FITARA: Progress at the 1-Year Mark

From left: Margie Graves, deputy CIO of the Department of Homeland Security; Richard McKinney, CIO of the Transportation Department; and Paul Tibbits, deputy CIO for architecture, strategy and design at the Department of Veterans Affairs

From left: Margie Graves, deputy CIO of the Department of Homeland Security; Richard McKinney, CIO of the Transportation Department; and Paul Tibbits, deputy CIO for architecture, strategy and design at the Department of Veterans Affairs Kristoffer Tripplaar

Barely a year old, the Federal Information Technology and Acquisition Reform Act is changing how agencies and their chief information officers procure, manage and operate technology.

Barely a year old, the Federal Information Technology and Acquisition Reform Act is changing how agencies and their chief information officers procure, manage and operate technology. 

Richard McKinney, CIO for the Transportation Department, told a Washington, D.C., audience Wednesday he’s already invoked FITARA to temporarily halt IT acquisitions in a manner he’d previously been unable to.

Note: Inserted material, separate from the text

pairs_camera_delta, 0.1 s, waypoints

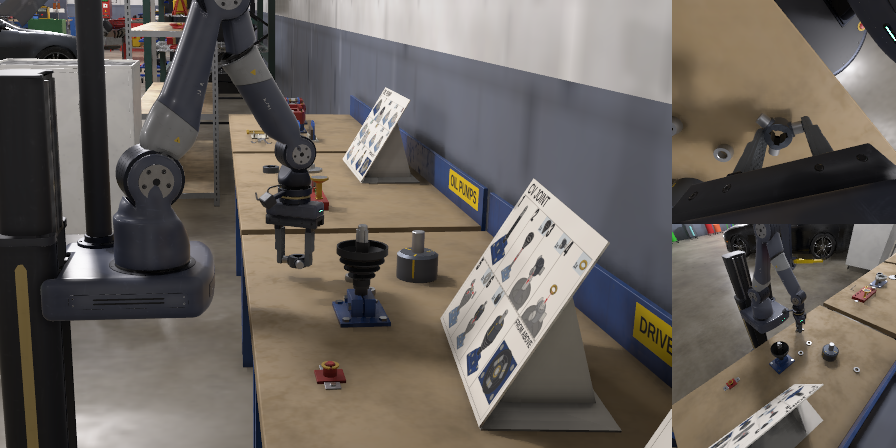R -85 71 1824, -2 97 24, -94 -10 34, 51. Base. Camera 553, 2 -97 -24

McKinney, speaking at an event hosted by Nextgov, said he put a moratorium on new IT acquisitions for 120 days until the agency has a chance to “get our arms around” its existing IT investments. The traditional model that had become standard practice at DOT was for program managers to “need X, buy X and have X show up at the door where I have to care and feed X,” McKinney said.

That model wasn’t working, but FITARA gave him the means to change it.

“One of the things I lack as DOT CIO is I don’t have an ‘as-is’ blueprint,” he said. “What do we have, where is it, how is it secured, who is attending to it? I thought it wise not to make it more difficult by continuing to buy stuff.”

Another added benefit, he said, has been increased communication between offices.

“FITARA brought my office and the [office of the chief financial officer] much closer together,” McKinney said. “We’re communicating constantly back and forth.”  

Margie Graves, deputy chief information officer at the Department of Homeland Security, said FITARA has “strengthened, codified and expanded” existing agency processes. 

CIOs, then, remain an integral position within the agency and its subcomponents – the buck stops with them – but their insights are elevated to the highest levels of the organization.

“It is not just about the CIO; it is about the ability to effect change and bring subject matter expertise of CIOs into the equation,” Graves said. “How can we enable the mission space and spend our dollar more efficiently? FITARA encourages what I’d consider to be a uniform approach to how you manage the organization.”

Graves added that FITARA has helped highlight the need for different strategies within DHS. Waterfall software program approaches that “did work in the past don’t fit with what we’re trying to do in the future,” she said.

Yet, Paul Tibbits, deputy CIO for architecture, strategy and design at the Department of Veterans Affairs, was quick to dispel the myth that empowered CIOs are a silver bullet to all that ails federal IT. Even as agencies have received the first of what will become biannual FITARA implementation score cards and some have submitted their plans for public consumption, it’s going to be a while before FITARA’s full ramifications can be acted upon, he said.

Thanks to 2006 legislation, the VA CIO had greater authority years before FITARA provided the same for other agencies, Tibbits said. 

“Even full empowerment of the CIO is not enough; it still leaves you with enormous cultural problems underneath,” Tibbits said. “It’s a major learning curve. They say, ‘Be careful what you wish for because you just might get it.’ Well, we got it.”

Tibbits said full CIO authority was a “big lightning rod” in the organization, which employs some 300,000 people, including 8,000 who work under the CIO. Centralizing the entire IT staff under a single authority amounted to a "civil war" in the early days of the transition, he said. 

“There is no doubt who is accountable for IT at VA,” Tibbits said. “That said, there is no magic switch or silver bullet on knowledge, skills and abilities in the organization. Culture change does not, did not, and cannot happen overnight.”

Legacy technology remains a burden for most federal agencies – U.S. CIO Tony Scott recently called it a governmentwide “crisis” – and FITARA certainly isn’t going to instantaneously revamp systems decades old in some cases.

Even as of today, Tibbits said VA is unable to identify all its critical points of failure. 

“We don’t know that,” he continued. “And the reason we don’t know that is we’re still operating a lot of the legacy stuff we inherited in 2006. That doesn’t evaporate overnight just because of FITARA or empowering the CIO.”